In the documentary, Putin says, according to RIA Novosti news agency, that the collapse of the Soviet Union 30 years ago “still remains a tragedy for most citizens.” He is also personally affected. “Sometimes I had to make some extra money,” he said. I mean: make more money as a taxi driver with my own car. It’s unpleasant to be frank about it, but that’s how it was then, unfortunately.
In the early post-Soviet years, it was common for Russians to play taxi drivers with their cars (or work cars) to make ends meet. At that time, all you had to do on the street was raise your hand or the car driver would stop and pick you up.
hyperinflation
Even those with a job could not keep their heads above water at that time due to hyperinflation during the transition from communism to capitalism. As a result, tens of millions of Russians saw their savings, pensions, and a significant part of their income disappear like snow in the sun.

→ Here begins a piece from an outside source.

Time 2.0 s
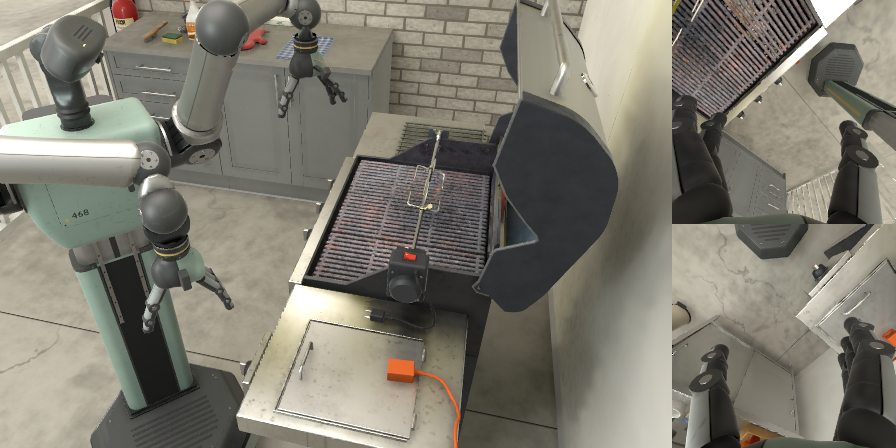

It remains unclear how many times Putin actually worked as a taxi driver. He worked for the KGB intelligence service, but said he resigned in August 1991 in protest of the (failed) coup against Soviet President Mikhail Gorbachev. Several months later, Putin was appointed the second in command of the reformist mayor of Leningrad (now Saint Petersburg), Anatoly Sobchak. In this position, he was involved, among other things, in distributing relief items from the West.
Putin quickly used this position on the Saint Petersburg board of directors to build a network of business friends, some of whom grew into billionaires under his auspices.
geopolitical disaster
Putin previously described the disintegration of the Soviet Union as “the greatest geopolitical catastrophe of the 20th century”. In the documentary, he asks, “Because what does the collapse of the Soviet Union actually mean?”. It was the collapse of historical Russia under the guise of the Soviet Union.”
The resentment that Putin left with that period is reflected in the language he uses when talking about Ukraine. According to him, Ukraine has no right to exist as an independent state, since it has always been part of the Russian Empire.